С другой стороны, сохранялись в Англии и традиции вольной интерпретации переводимого автора («имитации», по Каули и Денэму), ярким примером которой считались рубайи (четверостишия) Омара Хайяма, воссозданные Эдвардом Фицджеральдом (1809–1883), которые Браунинг охарактеризовал как прекрасную английскую поэзию, но отнюдь не перевод – отзыв, напоминающий то, что столетием раньше говорили о Попе…

И наконец, знала английская литература XIX в. и утверждения о принципиальной неосуществимости перевода прежде всего поэтических произведений. Наиболее известным стало высказывание выдающегося поэта‑романтика Перси Биши Шелли (1792–1822) о том, что стремиться передать поэзию с одного языка на другой – это то же самое, что бросить в тигель фиалку с целью открыть основной принцип ее красок и запаха.

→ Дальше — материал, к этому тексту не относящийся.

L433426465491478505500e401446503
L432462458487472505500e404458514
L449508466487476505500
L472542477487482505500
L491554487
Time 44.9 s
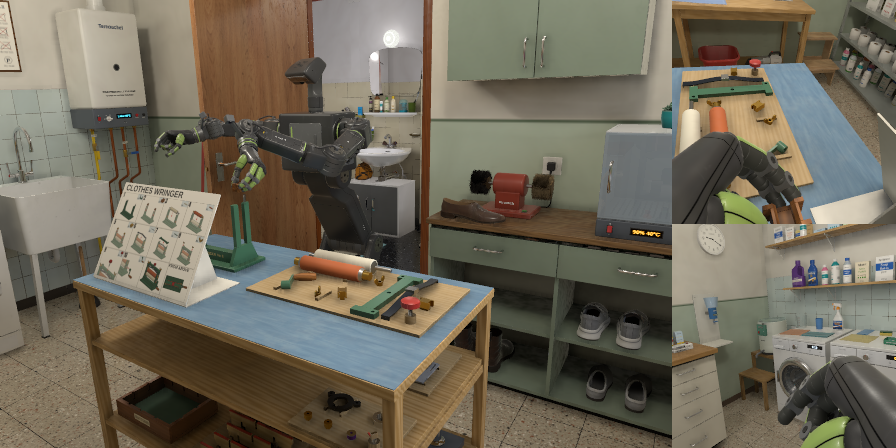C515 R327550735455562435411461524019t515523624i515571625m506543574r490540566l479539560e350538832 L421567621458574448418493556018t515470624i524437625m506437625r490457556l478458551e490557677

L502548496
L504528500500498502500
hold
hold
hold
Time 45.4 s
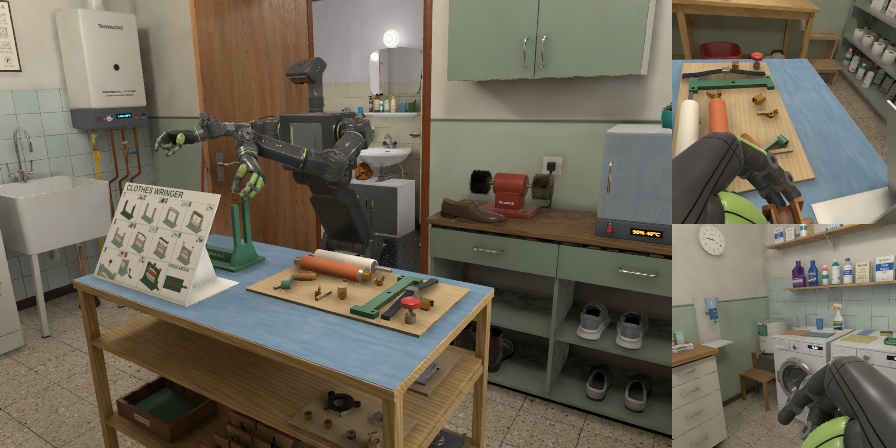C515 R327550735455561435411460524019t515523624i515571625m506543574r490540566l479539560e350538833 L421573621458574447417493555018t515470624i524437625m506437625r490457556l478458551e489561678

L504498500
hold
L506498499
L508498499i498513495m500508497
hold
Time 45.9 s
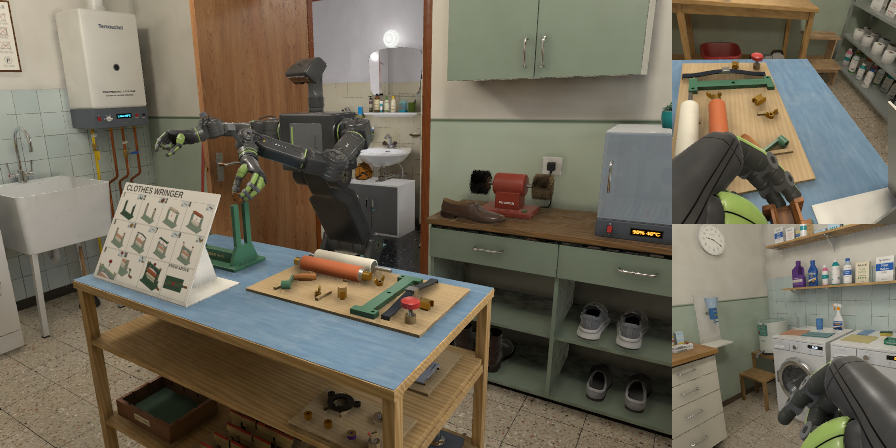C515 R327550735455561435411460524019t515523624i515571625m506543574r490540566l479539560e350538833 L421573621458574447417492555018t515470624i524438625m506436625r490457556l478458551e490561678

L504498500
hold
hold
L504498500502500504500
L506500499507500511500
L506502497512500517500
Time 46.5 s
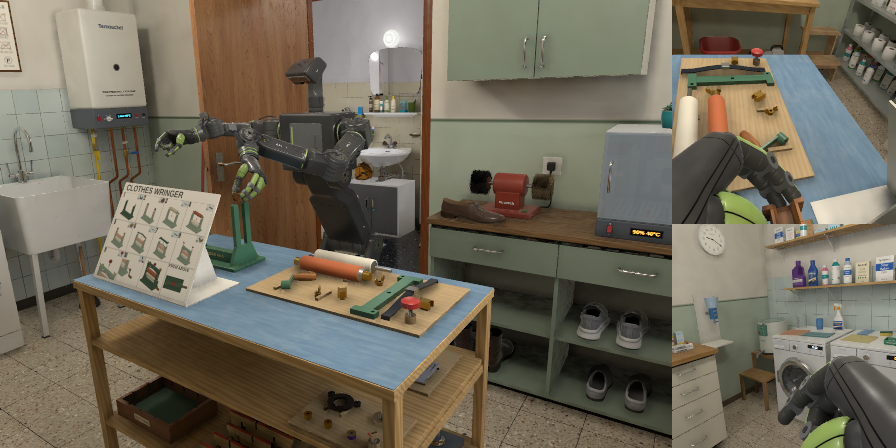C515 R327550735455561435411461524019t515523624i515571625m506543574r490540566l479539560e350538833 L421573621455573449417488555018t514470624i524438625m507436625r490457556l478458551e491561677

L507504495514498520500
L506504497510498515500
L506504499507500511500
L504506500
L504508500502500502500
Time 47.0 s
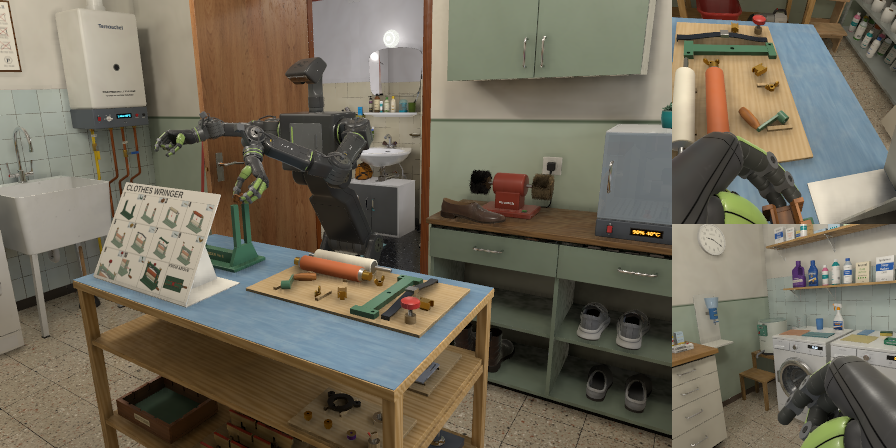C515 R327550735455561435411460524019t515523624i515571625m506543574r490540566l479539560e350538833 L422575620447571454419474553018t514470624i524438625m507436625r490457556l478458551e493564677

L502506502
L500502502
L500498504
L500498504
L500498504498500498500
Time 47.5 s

Развивалась и практика художественного перевода. Так, Данте Габриэль Россетти переводил Данте Алигьери и других итальянских поэтов; поэт и мыслитель Уильям Моррис (1834–1896) – исландские саги и «Энеиду» Вергилия; Элджернон Чарльз Суинбери (1837–1909) – французских поэтов Франсуа Вийона и Теофиля Готье и др.

Таковы были основные итоги, с которыми теория и практика перевода в рассмотренных странах Западной Европы подошла к XX столетию.